JUNI - ADVETORIAL (OK)- 2Setelah melewati masa uji yang lama, ADDCON, perusahaan asal Jerman yang bergerak di bidang feed additive ternak dan unggas, mengeluarkan produk pemacu pertumbuhan komoditas perikanan budidaya non-antibiotik, AQUAFORM. Sebagai produk feed additive, AQUAFORM memberikan beberapa keunggulan berikut.

  • Memacu pertumbuhan secara signifikan.
  • Meningkatkan konversi pakan, sehingga menghemat biaya pakan.
  • Memberikan efek antimikrobial yang kuat untuk mengurangi dampak infeksi bakteriseperti Vibrio, Streptococci, dan Aeromonas.
  • Meningkatkan angka kelulusan hidup.

Tabel perbandingan keunggulan antara formic acid dengan AQUAFORM (KDF)

Formic Acid AQUAFORM (KDF)
Very Effective Very Effective
Low dosage Low dosage
Corrosive Non-corrosive
Hazardous Save
Fast action Slow release – Total protection

Sumber: ADDCON Brochure

Keunggulan lainnya, AQUAFORM tidak mengandung residu dan telah dipatenkan, bahkan bahan-bahannya telah mendapatkan persetujuan dari Uni Eropa. Tidak heran, jika NOVINDO memilih produk berkualitas produksi ADDCON ini untuk didistribusikan.

Ditanya soal sebaran distribusi, Drh.

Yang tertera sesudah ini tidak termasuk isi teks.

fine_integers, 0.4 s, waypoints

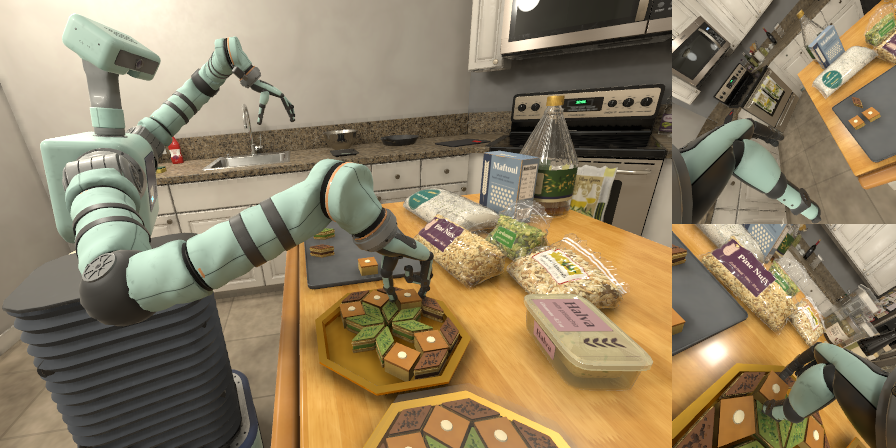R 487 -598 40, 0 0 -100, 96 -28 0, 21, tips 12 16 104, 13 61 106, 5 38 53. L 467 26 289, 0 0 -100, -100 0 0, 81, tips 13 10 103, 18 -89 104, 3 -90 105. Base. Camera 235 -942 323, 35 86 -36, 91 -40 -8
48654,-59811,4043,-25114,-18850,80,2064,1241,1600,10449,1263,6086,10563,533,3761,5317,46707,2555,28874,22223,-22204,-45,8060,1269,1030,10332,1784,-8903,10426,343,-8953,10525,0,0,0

Yana Ariana, Assistant Marketing & Technical Manajer bagian feed additive Novindo, mengatakan bahwa produk AQUAFORM telah siap didistribusikan secara nasional. “Insya Allah, akhir Juni ini, produk AQUAFORM telah terdistribusi,” jawabnya.

Setelah sesi diskusi, yang dipandu oleh Abadi sutisna, acara ditutup dengan pembagian door prize untuk peserta. (Rch/Adv)

Incoming search terms:

  • aquaform novindo
  • produk novindo
  • antibiotik growth promotor
  • aquaform from addcon
  • Cara kerja pt agritech
  • Drh irawati fari
  • novindo agritech hutama bidang usaha
  • novindo aquaform
  • penggunaan antibiotik growth promotor

Leave a comment

Your email address will not be published.